Il est cruel. Il veut que je le dise. Que je nomme.

-- Mon sexe. Je veux ta bouche sur mon sexe.

Il rit doucement, un souffle chaud sur ma peau.

-- Bien.

Sa bouche se pose enfin là où j'attends. Mais pas directement. Il contourne, embrasse l'intérieur de mes cuisses, remonte, s'arrête au bord, redescend. Je gémis, je me tords, je le supplie.

-- Tu es si mouillée, murmure-t-il contre ma peau.

Sa langue, enfin. Elle me traverse, me remplit, m'embrase. Elle tourne autour de mon clitoris, le flatte, le caresse, s'en éloigne, y revient. Je perds la notion du temps, de l'espace. Je ne suis plus qu'une bouche ouverte, qu'un cri qui monte.

-- Pas encore, dit-il en s'arrêtant brusquement.

Je gémis de frustration. Il remonte le long de mon corps, sa bouche sur mon ventre, mes seins, mon cou. Il m'embrasse, je goûte mon propre jus sur ses lèvres.

Il enlève le bandeau. Je cligne des yeux, éblouie par les bougies. Il est au-dessus de moi, magnifique, son sexe dur qui frôle ma cuisse.

-- Regarde.

Il se redresse, prend un objet sur la table de nuit. Un godemiché, noir, lisse, d'une taille impressionnante.

-- Tu as déjà utilisé ça ?

-- Non. Jamais.

-- Tu veux essayer ?

Je regarde l'objet, la taille, et j'ai peur. Mais j'ai envie. Plus que peur.

-- Oui.

Il sourit. Il met un préservatif dessus, applique du gel, beaucoup. Puis il me le montre.

-- Tourne-toi. À quatre pattes.

Je me retourne, offre mes fesses, la tête dans l'oreiller. Je sens ses doigts qui m'écartent, qui appliquent du gel, qui préparent. Puis le contact du silicone, froid, contre mon entrée.

-- Respire. Pousse doucement.

Il entre. Lentement, centimètre par centimètre. La sensation est étrange, différente de lui, plus dure, plus impersonnelle. Mais quand il arrive au fond, quand il est complètement en moi, je gémis de plaisir.

Il bouge, doucement d'abord, puis plus vite. L'objet va et vient, remplit, ouvre. Une main tient ma hanche, l'autre joue avec mon clitoris. La double stimulation est foudroyante.

-- Je vais jouir, je vais jouir...

-- Pas encore.

Il retire l'objet d'un coup. Je crie de frustration. Il me retourne, s'allonge, me tend l'objet.

-- À ton tour. Sur moi.

Je le regarde, interloquée. Lui, prendre ça ? Lui, le dominant ?

-- Tu as dit que tu ferais tout. Alors fais.

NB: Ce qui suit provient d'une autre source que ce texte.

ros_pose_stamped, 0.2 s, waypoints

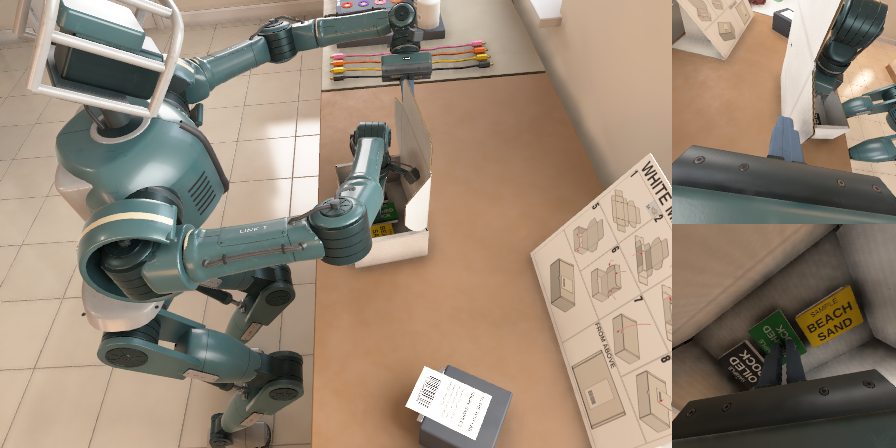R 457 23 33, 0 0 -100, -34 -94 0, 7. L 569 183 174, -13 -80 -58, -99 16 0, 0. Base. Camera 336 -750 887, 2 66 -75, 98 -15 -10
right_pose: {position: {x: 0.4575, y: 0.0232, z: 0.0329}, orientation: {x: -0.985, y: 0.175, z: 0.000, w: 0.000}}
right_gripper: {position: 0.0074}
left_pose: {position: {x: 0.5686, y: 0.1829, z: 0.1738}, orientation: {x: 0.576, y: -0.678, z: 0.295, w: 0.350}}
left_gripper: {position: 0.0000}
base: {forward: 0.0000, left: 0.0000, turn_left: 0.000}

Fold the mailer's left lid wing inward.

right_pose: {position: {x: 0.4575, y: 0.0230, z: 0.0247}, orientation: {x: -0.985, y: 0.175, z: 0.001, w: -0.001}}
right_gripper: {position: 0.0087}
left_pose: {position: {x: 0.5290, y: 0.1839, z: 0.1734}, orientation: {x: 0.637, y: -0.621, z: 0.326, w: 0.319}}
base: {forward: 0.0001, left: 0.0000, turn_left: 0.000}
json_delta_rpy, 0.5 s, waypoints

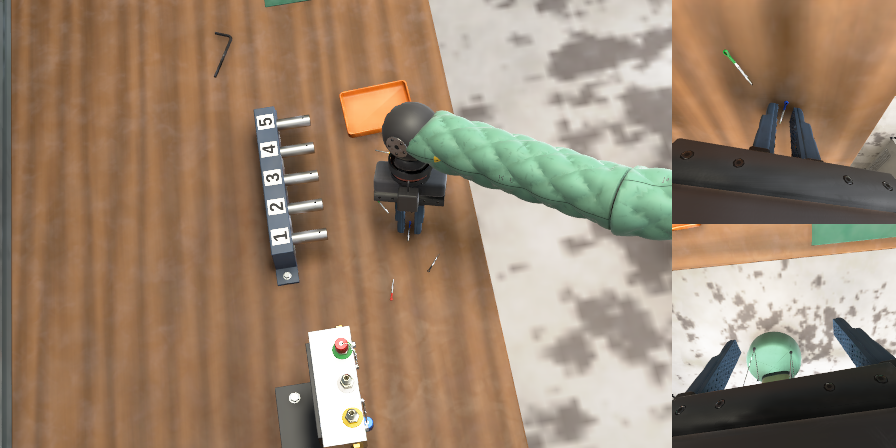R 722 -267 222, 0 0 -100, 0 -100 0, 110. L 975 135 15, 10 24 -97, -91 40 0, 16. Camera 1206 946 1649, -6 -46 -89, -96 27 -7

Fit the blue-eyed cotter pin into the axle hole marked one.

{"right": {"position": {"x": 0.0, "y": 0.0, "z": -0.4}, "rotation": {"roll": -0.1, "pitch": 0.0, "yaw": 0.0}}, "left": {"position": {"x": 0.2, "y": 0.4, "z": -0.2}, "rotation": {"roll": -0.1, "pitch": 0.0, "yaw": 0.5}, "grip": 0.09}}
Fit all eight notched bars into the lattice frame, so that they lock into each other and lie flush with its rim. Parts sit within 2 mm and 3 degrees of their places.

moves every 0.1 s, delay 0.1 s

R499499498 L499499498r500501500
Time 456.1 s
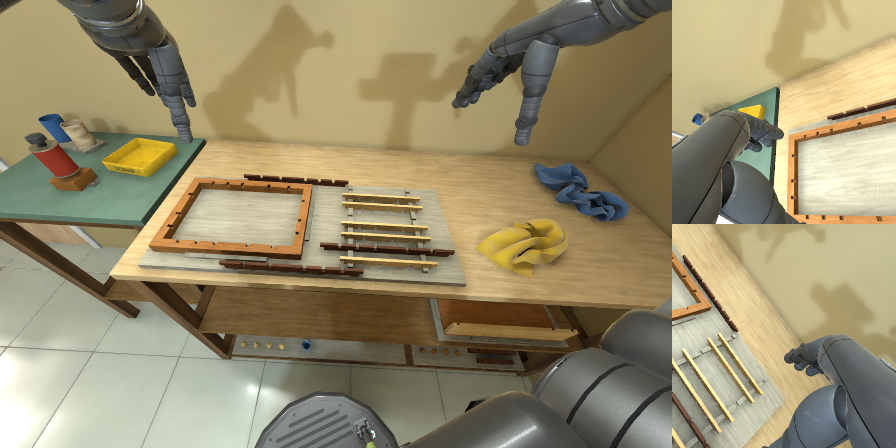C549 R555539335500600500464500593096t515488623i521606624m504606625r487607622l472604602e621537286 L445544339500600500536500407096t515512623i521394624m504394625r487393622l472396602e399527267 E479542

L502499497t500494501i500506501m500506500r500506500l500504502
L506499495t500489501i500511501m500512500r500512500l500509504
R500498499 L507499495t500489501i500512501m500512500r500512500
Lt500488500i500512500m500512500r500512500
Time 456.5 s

Je prends l'objet, enduit de gel, hésite. Il écarte les jambes, m'offre son corps.

-- Doucement.

Je guide l'objet vers lui, vers cet endroit que je n'avais jamais imaginé toucher. Il entre, lentement, je vois son visage se tendre, ses mâchoires se serrer.

-- Continue.

Je bouge, doucement, le regardant. Ses yeux sont fermés, sa bouche entrouverte. Il gémit, et ce son, ce son de lui vulnérable, de lui offert, me bouleverse. Je continue, accélère, le regarde perdre le contrôle.

-- Arrête. Maintenant. Viens ici.

Je laisse l'objet, je monte sur lui, je l'enfonce en moi, mon sexe contre le sien, je le chevauche, furieusement. Il me prend par les hanches, me guide, me pilonne de bas en haut.

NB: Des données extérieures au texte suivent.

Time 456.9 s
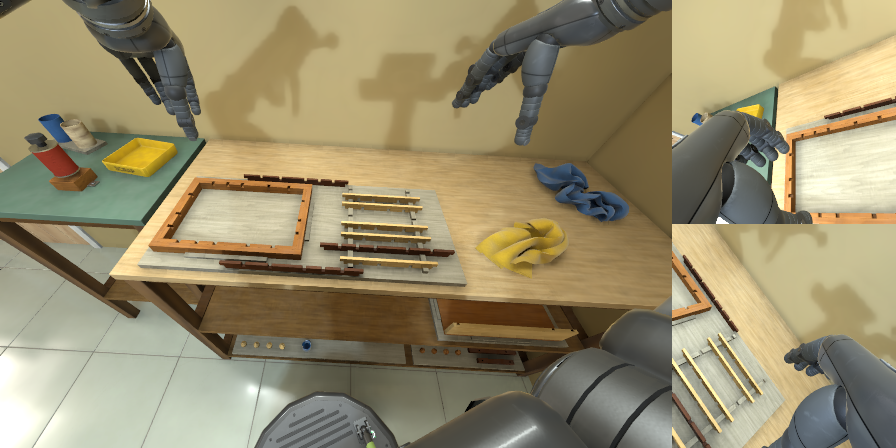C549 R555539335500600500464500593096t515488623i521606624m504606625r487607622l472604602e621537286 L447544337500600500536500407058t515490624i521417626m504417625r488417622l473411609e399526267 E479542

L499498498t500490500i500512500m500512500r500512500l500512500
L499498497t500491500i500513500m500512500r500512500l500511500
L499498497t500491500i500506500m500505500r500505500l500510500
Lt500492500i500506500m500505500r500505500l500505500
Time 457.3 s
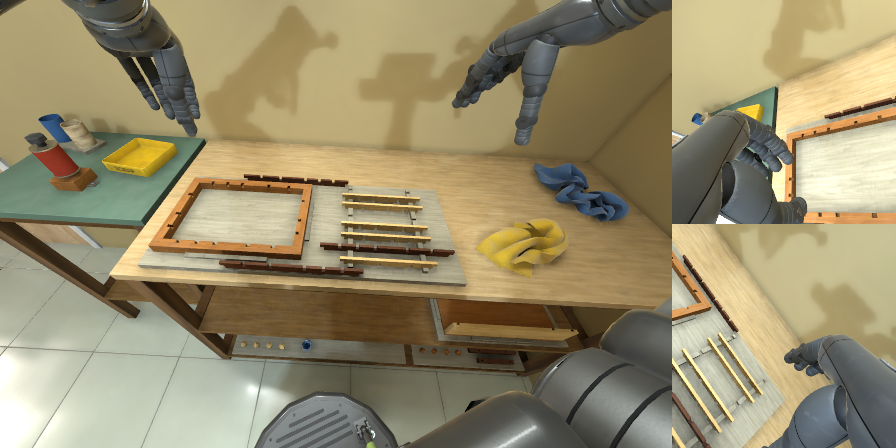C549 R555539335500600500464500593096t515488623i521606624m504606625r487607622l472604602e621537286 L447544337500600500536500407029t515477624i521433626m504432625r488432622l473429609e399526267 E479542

-- Jouis, Camille. Jouis maintenant.

L'orgasme explose, violent, incontrôlable. Je crie, je me vide, je m'effondre sur lui. Il jouit en même temps, un râle profond, son corps qui se tend.

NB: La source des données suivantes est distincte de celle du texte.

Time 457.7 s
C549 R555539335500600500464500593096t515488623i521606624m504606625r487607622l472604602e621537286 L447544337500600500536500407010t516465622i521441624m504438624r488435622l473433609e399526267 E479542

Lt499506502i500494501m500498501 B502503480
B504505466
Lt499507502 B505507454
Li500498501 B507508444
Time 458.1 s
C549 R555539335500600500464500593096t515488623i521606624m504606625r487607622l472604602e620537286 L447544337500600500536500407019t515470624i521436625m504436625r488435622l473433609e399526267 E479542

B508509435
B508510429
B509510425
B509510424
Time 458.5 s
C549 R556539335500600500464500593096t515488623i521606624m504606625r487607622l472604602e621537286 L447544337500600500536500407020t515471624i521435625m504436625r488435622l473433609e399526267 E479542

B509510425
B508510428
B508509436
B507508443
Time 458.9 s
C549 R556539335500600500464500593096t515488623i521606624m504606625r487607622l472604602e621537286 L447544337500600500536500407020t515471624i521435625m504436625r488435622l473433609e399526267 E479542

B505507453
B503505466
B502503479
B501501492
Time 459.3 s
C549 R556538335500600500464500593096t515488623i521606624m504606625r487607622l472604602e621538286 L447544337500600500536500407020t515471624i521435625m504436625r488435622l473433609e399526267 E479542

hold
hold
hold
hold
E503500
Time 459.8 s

Longtemps après, blottie contre lui, je murmure :

-- Qu'est-ce qu'on devient ?

-- On devient nous, Camille. Rien que nous.

-- Et la thérapie ?

-- La thérapie, c'est fini. Maintenant, c'est autre chose.

Je n'ose pas demander quoi. J'ai peur de la réponse. Alors je reste blottie, je compte ses battements de cœur, j'essaie de ne pas penser à demain.